After long negotiation and preparation, Rolling Stone unveiled its first China issue with a cover featuring Cui Jian, the godfather of Chinese rock 'n' roll, and a long article on Mu Zimei, a blogger who became popular writing in lurid detail about her sex life. Nothing overtly political, and only mildly risky by Chinese standards. The issue quickly sold 125,000 copies. At the first sign of success, however, Rolling Stone's partner made new financial demands and apparently ran crying to officials, who suspended publication. What happens next is unclear.

Overall, the magazine landscape in China looks promising, like many sectors in its booming economy. A growing urban population with ever more disposable income is spending on magazines. Ad revenues grew by 18% in 2005, to roughly $600 million, and appear poised to grow for several years.

Yet Beijing, paranoid about Western infiltration, refuses to issue magazine licenses to foreigners.
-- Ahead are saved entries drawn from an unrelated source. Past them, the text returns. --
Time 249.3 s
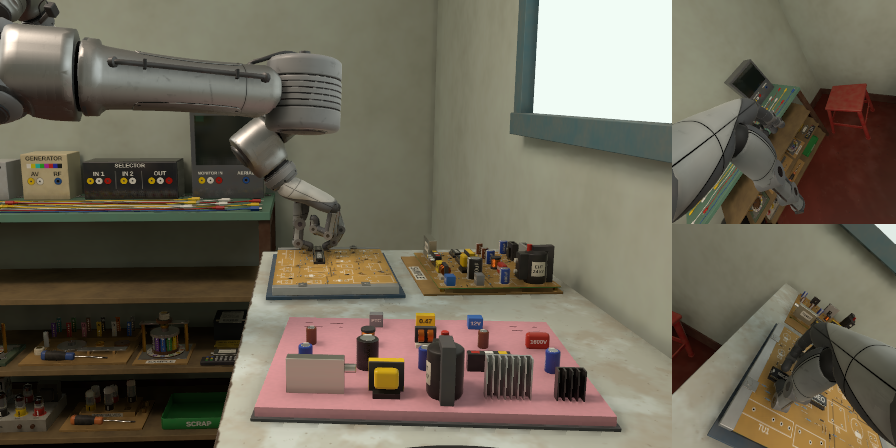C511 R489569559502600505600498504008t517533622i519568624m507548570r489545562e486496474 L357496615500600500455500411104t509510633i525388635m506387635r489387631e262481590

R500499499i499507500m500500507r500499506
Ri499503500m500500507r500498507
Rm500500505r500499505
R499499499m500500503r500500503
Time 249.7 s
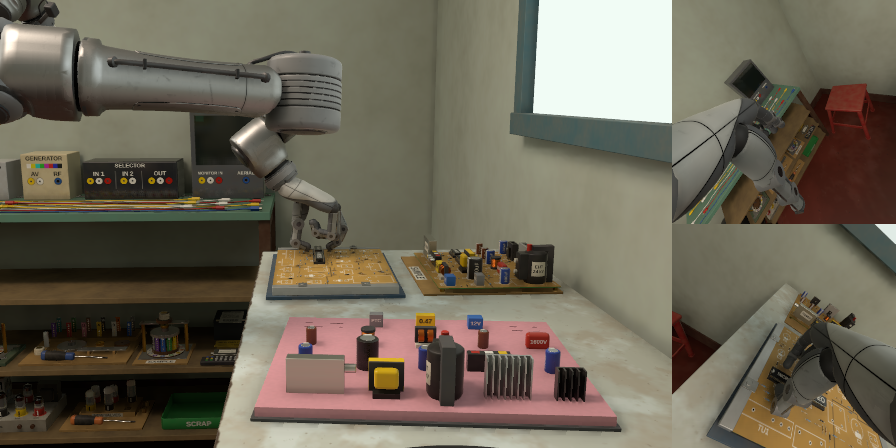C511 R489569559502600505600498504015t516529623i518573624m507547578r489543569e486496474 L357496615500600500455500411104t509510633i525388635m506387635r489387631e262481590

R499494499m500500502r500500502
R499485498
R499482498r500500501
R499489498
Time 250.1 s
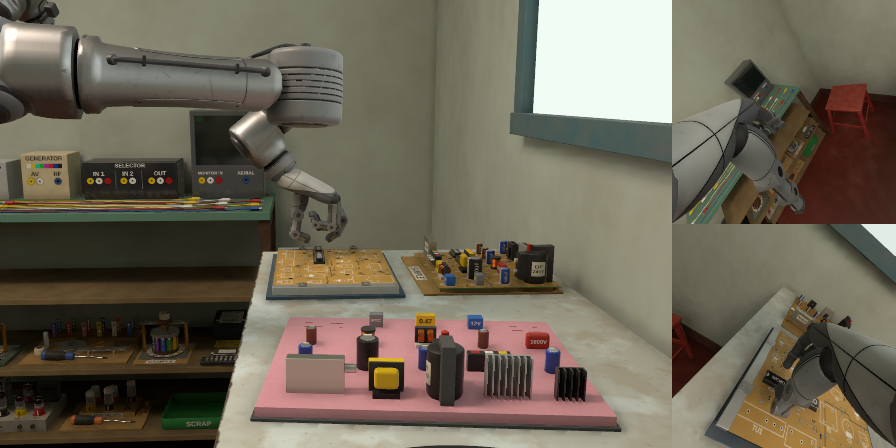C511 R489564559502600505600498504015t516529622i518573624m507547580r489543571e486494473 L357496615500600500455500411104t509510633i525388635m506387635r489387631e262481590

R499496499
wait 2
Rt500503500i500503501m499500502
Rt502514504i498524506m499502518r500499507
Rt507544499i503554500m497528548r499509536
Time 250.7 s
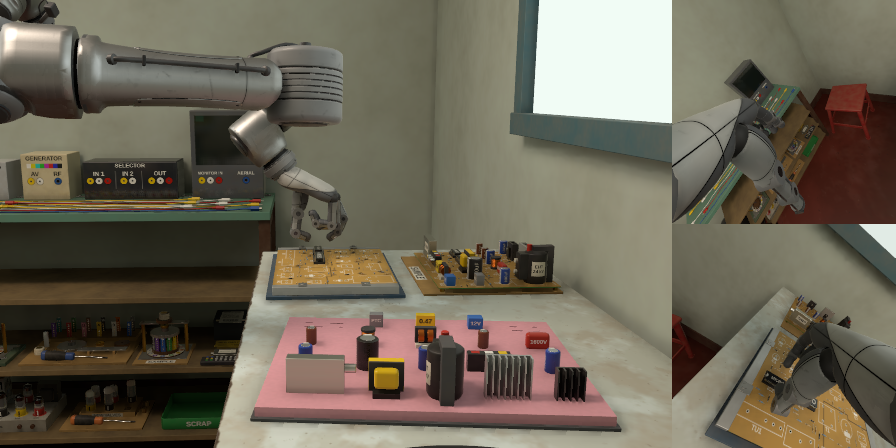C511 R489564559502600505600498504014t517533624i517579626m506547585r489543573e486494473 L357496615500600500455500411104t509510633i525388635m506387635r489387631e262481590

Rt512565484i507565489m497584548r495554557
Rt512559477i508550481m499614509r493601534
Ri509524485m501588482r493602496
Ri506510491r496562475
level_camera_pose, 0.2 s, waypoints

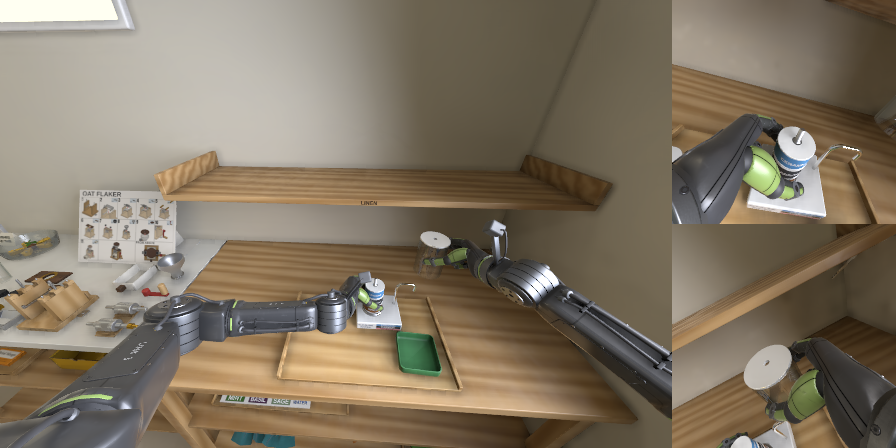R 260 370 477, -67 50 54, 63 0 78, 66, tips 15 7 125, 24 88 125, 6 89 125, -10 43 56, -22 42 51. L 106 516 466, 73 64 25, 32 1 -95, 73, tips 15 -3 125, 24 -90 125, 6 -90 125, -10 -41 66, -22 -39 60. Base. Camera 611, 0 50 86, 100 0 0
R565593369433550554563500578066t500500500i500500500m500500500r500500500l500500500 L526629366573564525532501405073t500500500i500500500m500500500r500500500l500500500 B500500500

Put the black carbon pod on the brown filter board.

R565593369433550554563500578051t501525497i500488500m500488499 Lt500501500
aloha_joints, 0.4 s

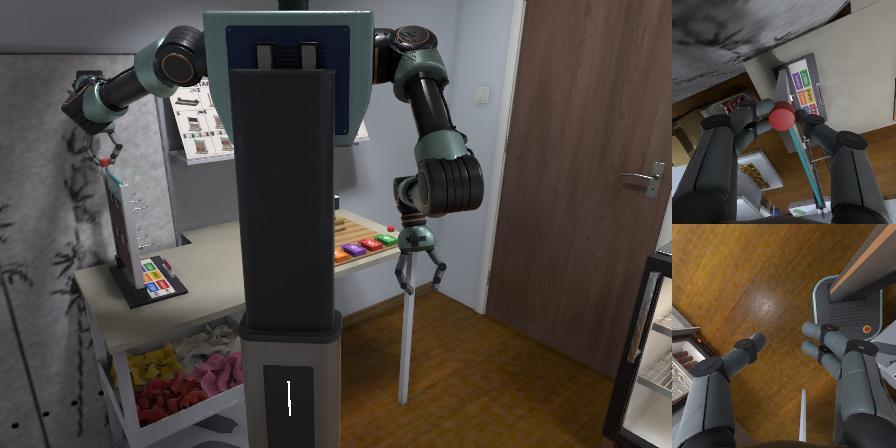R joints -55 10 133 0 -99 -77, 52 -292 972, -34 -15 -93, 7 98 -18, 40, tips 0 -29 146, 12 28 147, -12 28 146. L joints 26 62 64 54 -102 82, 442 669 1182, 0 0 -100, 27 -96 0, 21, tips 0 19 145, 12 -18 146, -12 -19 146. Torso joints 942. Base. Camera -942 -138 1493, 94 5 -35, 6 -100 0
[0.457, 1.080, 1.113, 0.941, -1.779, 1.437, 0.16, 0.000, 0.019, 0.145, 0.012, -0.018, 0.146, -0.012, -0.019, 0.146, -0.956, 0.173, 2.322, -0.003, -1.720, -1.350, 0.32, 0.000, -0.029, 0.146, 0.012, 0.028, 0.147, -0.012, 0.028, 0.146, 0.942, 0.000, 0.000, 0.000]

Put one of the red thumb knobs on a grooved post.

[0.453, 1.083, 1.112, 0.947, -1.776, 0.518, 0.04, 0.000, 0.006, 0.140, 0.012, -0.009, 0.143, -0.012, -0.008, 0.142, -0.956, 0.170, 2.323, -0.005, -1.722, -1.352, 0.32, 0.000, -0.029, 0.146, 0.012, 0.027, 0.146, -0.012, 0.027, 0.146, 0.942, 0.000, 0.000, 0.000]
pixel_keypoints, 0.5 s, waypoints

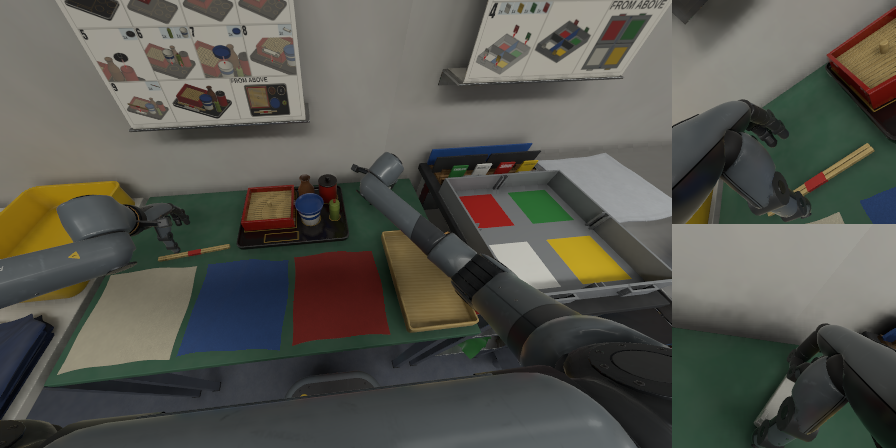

Instead, officials regularly look the other way when a company such as Conde Nast buys a license for an existing Chinese magazine and remakes it into Chinese Vogue. Many of the 60-odd foreign publications in China, including Rolling Stone, have used this tactic.

Trouble is, that approach requires having a Chinese partner, who is typically all smiles at the beginning of a business relationship but starts frowning when real money begins coming in. Then talk of "proper procedure" and "regulations" starts cropping up -- all negotiating ploys dressed up in legalese.

U.S. companies going into China -- such as Google and Microsoft -- wrestle with the question of how to comply with China's authorities. In a few cases, free speech is at stake. More often, hard-knuckle business tactics are at play. And sometimes the two intersect. The path to success is treacherous and requires smart negotiation and constant supervision.

It is a lesson learned the hard way at Rolling Stone, which is now mostly a symbol of celebrity culture. But every culture deserves a magazine worthy of its celebrities. Maybe they could put that on the cover of the next issue of the Chinese Rolling Stone.